You can go quite a long way by following the Boy Scout Motto of leave things better than you found them. Whenever you work on a part of your system, improve it, leave it better. Sometimes you will have to plan a larger piece of work. You’ll have to plan it and schedule it and make time for it. One of the things we did on ft.com was we replaced a package we had called n-ui. N-ui handled assets for us. It was basically on every page. It did things like building and loading client side code, configuring and loading templates. It did tracking. It did ads configuration. It did loads. It was a haunted forest. The current team didn’t feel confident at all making changes to it. It was really tightly coupled to decisions that had been made right at the beginning of the project. We put a small team together, and they spent some time splitting out all that functionality into a set of loosely coupled packages. It’s much simpler, it’s much easier to understand, and all of our engineers can now confidently make contributions to different parts of it. As a byproduct, this wasn’t like the stated aim of the project, but as a pleasant side effect. This has also increased the performance of the site.

You do have to schedule this work properly. This took a team of four people about nine months. That is a significant investment. It’s not something you can just do alongside feature delivery, it’s something you actually need to make time for. We’re about to kick off another piece of work, to a similar thing. This is a diagram of our APIs for displaying content. Over time it’s organically grown to look a bit like spaghetti. I went to the Next API. We have a situation now where we’ve got a new homepage, and the new homepage doesn’t use Next API. We’ve got a new app. The new app uses both Next API and the App API. We’re kicking off a project now to rationalize those content APIs.

My point here is, it’s not one and done. Tech changes, things change, entropy is inevitable. You will have to keep doing these types of pieces of work. Because of that, you need to learn how to sell the work. As it happens, coincidentally, recently, I read a really good article on InfoQ, which talks about how to sell this technical work to the business. The key points from the article are stories are really important. You structure your message, the piece of work you want to get done as a story with your business partner as the hero and you as the guide. Then you back it up with business orientated metrics and data. Things like productivity, turnaround time, performance, quality. Learning how to do these kinds of things is what helps you make sure you can set aside the time to fight entropy. Entropy is inevitable, so you have to make sure you schedule in larger simplification projects.

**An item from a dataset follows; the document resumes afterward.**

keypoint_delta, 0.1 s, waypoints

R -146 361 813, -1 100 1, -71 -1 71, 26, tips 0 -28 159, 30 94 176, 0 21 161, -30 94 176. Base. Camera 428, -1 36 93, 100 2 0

Accept Entropy and Handle It

Then the last thing you have to do once you’ve done those things, is you have to accept entropy. You have to accept that there will be disorder, and handle it. The fact is, you’ve accepted some level of complexity by using microservices. Whether you meant to or not, whether you know that or not, the fact of the matter is, you have taken that on. Because microservices trade complicated monoliths for complex interacting systems of simple services. The services themselves are simpler, the interactions are much more complex. To return to this gov.uk diagram, as an architecture diagram, this is not the most complicated diagram. Everything’s in its right place, the layers are separate. It’s clear where things live in the right place, things where things live. What is complex about this diagram is the interaction. You can see that there are different colors for different kinds of interaction. With microservices, there’s a possibility of cascading failures. Failure in one system causing failures in systems around them. The other thing about microservices is there’s a difficulty of spotting where an error is. The bug might be in one microservice, but we actually don’t see the impact several microservices away, and it can be quite hard to track that down.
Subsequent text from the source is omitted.